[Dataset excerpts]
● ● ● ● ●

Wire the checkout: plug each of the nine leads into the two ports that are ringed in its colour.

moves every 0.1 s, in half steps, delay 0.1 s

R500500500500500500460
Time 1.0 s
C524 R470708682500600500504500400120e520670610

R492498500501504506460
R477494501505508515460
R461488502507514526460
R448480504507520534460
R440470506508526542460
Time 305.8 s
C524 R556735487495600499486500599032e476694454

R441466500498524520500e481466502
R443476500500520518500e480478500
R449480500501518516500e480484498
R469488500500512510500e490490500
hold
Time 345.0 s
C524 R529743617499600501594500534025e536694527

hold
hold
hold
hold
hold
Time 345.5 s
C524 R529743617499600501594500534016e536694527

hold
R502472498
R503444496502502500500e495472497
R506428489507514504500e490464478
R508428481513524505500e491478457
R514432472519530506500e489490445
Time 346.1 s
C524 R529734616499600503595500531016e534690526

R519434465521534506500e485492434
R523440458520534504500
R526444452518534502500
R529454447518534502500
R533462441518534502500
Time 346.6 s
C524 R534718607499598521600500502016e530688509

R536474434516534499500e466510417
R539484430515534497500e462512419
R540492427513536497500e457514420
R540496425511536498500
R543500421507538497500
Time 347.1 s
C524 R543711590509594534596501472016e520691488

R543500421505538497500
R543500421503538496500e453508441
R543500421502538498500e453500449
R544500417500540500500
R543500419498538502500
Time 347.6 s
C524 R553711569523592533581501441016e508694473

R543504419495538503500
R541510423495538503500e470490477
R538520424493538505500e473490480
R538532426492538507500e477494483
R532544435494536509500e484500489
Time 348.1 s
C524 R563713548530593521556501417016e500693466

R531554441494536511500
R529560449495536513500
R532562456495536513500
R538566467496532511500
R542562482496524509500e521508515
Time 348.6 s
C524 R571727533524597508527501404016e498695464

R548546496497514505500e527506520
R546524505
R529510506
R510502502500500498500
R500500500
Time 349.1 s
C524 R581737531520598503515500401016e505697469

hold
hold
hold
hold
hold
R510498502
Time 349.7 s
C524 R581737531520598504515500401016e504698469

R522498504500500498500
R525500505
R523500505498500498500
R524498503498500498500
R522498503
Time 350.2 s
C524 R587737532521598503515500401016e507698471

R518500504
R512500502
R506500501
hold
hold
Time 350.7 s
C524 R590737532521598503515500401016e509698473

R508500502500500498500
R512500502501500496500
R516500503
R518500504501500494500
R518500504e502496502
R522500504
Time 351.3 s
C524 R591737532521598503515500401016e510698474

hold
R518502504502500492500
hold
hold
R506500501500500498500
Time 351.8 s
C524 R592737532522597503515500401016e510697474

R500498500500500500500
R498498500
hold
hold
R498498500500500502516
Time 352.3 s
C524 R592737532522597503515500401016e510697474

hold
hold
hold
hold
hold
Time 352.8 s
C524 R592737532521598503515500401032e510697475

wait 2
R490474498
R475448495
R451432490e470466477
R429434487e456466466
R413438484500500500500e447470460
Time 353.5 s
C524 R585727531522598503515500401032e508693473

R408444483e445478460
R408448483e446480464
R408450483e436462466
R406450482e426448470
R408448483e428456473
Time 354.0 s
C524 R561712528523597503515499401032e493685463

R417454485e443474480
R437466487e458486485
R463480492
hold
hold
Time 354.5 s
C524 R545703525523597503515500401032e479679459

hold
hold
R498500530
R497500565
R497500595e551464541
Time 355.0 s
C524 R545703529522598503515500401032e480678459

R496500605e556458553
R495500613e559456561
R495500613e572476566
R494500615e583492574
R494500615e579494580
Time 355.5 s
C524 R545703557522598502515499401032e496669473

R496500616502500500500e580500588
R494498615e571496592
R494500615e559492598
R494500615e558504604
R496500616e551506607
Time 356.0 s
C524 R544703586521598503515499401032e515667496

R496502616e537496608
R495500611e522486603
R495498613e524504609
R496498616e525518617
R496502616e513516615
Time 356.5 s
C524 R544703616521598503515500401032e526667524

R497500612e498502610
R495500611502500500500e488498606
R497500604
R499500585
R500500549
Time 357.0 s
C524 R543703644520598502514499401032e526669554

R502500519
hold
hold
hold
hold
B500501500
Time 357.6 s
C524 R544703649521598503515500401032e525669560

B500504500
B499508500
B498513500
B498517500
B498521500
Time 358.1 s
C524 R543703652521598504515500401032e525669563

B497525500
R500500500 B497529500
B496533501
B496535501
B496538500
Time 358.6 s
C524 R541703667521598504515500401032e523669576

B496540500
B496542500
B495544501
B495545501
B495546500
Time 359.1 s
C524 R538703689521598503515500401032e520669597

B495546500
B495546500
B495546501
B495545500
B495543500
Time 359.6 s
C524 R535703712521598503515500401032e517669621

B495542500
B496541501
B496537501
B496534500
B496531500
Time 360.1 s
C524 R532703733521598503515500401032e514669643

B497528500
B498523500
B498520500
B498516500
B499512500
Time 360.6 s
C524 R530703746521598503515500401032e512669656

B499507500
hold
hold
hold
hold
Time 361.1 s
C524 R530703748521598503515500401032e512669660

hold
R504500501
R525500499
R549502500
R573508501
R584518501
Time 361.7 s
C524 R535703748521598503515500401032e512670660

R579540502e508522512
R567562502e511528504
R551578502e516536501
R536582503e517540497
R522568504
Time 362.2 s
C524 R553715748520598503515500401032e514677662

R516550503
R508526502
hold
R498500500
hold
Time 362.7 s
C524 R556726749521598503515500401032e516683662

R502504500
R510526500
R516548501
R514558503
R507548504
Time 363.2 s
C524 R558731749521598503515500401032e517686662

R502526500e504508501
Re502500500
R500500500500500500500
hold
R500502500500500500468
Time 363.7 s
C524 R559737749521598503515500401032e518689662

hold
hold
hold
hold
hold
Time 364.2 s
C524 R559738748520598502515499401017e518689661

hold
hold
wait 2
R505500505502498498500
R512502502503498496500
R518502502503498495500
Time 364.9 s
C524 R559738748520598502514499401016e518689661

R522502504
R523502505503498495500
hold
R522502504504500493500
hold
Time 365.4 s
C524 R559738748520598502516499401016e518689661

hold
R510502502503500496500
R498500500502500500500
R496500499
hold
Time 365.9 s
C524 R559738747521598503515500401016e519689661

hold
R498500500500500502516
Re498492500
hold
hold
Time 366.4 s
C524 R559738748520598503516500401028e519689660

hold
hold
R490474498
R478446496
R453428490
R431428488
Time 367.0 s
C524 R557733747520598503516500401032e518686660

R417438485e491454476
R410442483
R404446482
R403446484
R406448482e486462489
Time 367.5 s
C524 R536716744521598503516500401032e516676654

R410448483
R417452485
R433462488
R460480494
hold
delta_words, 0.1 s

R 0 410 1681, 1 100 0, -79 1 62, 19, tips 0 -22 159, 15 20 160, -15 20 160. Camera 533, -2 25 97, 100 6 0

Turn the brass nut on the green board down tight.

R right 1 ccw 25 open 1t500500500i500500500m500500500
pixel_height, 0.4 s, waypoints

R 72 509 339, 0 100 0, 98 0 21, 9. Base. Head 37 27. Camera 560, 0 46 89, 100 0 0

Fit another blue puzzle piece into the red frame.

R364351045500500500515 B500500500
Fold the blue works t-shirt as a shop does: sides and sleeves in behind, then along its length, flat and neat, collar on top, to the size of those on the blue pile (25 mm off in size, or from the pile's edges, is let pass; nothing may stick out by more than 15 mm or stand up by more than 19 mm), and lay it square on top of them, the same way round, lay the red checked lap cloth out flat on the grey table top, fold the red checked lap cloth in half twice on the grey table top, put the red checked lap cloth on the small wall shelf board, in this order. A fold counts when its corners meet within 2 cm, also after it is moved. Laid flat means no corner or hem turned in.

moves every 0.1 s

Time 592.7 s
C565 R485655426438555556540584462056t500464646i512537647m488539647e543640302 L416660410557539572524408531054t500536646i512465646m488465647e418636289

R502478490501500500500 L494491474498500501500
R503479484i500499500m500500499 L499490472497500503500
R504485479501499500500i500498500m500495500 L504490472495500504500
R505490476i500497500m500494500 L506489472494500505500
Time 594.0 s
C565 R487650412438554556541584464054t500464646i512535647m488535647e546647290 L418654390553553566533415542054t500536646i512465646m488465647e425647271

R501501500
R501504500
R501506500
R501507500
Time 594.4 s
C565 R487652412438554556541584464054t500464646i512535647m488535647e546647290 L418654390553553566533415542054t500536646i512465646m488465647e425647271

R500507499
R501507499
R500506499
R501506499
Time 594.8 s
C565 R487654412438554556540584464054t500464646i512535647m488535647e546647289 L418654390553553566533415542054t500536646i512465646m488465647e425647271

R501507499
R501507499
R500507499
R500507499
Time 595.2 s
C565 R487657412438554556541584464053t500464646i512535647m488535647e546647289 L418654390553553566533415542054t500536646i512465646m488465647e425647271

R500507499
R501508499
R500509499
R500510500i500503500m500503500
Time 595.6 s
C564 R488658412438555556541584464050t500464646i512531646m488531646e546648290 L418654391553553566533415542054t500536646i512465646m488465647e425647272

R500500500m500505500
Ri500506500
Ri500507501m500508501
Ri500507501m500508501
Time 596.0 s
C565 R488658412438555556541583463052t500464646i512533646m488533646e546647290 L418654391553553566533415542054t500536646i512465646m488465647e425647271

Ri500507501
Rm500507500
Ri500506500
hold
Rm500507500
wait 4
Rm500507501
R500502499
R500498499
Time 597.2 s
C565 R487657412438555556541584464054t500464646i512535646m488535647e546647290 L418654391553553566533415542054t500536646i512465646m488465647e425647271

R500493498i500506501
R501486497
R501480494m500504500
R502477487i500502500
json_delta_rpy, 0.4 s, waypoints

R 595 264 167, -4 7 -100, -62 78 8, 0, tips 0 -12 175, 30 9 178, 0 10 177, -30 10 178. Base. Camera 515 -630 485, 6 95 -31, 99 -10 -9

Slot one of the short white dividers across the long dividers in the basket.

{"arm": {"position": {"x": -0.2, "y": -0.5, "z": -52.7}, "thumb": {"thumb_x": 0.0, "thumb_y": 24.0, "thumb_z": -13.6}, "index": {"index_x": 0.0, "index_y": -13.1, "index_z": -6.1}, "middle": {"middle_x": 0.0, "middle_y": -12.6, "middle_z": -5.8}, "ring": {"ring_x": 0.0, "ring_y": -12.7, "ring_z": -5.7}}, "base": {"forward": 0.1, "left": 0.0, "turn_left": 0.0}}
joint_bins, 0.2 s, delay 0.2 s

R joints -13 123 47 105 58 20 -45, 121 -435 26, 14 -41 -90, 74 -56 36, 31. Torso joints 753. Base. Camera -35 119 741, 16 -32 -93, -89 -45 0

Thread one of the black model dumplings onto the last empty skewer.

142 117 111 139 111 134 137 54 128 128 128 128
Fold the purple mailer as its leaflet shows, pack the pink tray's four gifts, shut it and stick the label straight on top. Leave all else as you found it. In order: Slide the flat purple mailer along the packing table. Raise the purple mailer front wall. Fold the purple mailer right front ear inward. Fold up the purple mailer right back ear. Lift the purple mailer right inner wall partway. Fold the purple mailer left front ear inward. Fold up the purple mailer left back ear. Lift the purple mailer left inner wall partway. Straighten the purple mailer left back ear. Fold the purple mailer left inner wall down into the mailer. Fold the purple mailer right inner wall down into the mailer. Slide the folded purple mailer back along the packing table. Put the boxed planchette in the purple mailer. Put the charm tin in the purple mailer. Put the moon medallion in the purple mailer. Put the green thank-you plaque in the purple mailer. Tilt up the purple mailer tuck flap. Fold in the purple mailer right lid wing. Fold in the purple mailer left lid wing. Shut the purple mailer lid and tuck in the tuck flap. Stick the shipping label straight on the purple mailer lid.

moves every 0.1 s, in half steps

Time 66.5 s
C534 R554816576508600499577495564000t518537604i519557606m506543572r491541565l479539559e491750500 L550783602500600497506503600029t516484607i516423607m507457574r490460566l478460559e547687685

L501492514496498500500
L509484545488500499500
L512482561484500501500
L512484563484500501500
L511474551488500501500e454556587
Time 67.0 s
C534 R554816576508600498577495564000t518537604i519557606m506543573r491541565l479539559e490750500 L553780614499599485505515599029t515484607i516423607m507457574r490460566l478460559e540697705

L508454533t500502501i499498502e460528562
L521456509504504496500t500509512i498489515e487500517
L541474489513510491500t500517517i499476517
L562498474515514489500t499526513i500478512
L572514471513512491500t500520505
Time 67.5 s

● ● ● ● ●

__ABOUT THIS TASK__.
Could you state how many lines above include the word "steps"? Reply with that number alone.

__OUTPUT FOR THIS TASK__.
2